When crisis strikes, most companies are unprepared and poorly lever the situation. They might try handling the situation, toughing it out or pretending the crisis will pass. It is hopeless to mask the truth from the public because finally someone will start a fire. For instance, Firestone continued to sell defective tires when they knew there was a problem with the product. After numerous deaths, Firestone recalled millions of tires, and the public wondered how long Firestone knew about the problem. Now Firestone is on the edge of announcing bankruptcy and going out of business because they made poor crisis management decisions.
Crisis management planning enables organizations to be better prepared to handle unanticipated events that may cause serious or irreversible damage. Scenario planning is a strategy that companies are implementing to help plan for unforeseen events.
Judy Larkin and Michael Regester in “Risk Issues and Crisis Management: A casebook of Best Practice” (2005) give us a whole depiction of how a crisis can be dealt and how to ensure the survival and continuity of the business enterprise. Having a successful and continuous experience in crisis management practice, they think, that the key to crisis management is crisis prevention, whether the vigilance and preparation is self-motivated or enforces by legislation.
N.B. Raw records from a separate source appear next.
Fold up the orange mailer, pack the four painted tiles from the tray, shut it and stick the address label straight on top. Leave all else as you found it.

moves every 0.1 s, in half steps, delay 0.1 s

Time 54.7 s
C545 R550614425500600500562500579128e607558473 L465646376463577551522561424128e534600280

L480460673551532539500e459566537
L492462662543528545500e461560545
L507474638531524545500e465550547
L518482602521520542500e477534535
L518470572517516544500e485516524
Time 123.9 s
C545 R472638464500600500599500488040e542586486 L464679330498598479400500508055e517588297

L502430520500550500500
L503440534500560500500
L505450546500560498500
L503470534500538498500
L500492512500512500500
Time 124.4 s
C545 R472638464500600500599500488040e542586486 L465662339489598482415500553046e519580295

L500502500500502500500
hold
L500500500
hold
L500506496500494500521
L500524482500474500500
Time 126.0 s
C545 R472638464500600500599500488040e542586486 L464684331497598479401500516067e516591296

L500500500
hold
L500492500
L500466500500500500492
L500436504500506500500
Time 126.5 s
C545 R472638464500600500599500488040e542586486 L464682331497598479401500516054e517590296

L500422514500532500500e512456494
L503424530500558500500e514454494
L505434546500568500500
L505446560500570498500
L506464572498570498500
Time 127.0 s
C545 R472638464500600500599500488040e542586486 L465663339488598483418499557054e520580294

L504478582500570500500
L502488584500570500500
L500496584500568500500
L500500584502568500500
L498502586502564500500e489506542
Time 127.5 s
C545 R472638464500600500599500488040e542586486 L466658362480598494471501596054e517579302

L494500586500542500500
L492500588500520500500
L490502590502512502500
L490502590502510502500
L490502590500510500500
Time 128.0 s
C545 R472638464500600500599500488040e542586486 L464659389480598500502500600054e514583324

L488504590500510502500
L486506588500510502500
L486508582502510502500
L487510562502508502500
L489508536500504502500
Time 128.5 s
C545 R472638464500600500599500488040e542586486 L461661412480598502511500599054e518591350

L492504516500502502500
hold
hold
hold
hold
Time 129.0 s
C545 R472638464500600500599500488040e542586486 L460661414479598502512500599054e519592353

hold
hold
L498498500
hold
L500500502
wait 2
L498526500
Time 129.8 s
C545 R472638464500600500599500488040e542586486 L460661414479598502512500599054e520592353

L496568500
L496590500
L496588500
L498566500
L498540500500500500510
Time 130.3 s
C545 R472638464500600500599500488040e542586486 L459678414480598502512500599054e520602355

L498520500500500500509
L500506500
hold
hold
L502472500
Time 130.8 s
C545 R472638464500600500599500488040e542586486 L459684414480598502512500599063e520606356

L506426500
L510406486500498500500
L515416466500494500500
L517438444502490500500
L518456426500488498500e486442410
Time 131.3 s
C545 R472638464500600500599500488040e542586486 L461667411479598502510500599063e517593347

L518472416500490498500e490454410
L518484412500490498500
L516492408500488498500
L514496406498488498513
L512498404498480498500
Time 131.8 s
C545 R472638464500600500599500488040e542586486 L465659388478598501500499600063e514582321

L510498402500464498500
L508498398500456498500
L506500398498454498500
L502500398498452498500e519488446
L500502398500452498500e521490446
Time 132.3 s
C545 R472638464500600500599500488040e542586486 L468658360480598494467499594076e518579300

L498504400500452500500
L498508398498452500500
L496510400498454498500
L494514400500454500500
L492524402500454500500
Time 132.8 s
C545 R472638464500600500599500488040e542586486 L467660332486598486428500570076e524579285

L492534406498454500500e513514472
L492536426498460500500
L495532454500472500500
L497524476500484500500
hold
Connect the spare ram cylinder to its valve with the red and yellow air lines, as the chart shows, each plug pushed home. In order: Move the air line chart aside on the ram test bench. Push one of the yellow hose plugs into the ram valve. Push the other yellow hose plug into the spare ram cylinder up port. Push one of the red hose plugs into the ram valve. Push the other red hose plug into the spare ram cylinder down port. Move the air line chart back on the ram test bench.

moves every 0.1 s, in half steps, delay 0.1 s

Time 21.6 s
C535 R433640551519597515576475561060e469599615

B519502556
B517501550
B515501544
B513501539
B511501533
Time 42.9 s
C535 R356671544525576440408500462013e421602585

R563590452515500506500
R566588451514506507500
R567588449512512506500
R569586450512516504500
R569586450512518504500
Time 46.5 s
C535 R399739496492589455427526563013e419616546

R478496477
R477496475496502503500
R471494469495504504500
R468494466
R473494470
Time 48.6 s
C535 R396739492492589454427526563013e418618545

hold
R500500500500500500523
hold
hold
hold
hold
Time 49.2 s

But if a fire does break out, comprehensive contingency planning can minimize the catastrophe; and a policy of open communication can minimize damage to corporate and individual reputations.
Here is a plan to be considered while managing a crisis, outlined by Judy Larkin and Michael Regester:
- Ensure all key players keep a copy of the crisis management plan with them all the times
- Have background information prepared
- Set up a press centre
- Ensure executives are trained to manage successfully press conferences, television, radio and print interviews – against crisis scenarios
- Establish trained telephone response teams to cope with media and relative calls
- Keep news releases coming thick and fast; time and number them
- Don’t forget employees – they are the company’s ‘ambassadors’
- Coordinate the response of the company and third parties
- When it’s all over, review the organization from top to bottom in the light of lessons learnt- lightning can strike twice
Al Tortorella, Managing Director, Crisis management at Ogilvy, offers a set of principles to be considered when dealing with a crisis: to understand media interest in your story, define the real problem and determine strategy accordingly, manage the flow of information, assume the situation will escalate and get worse, remember all your constituencies, measure results in real time.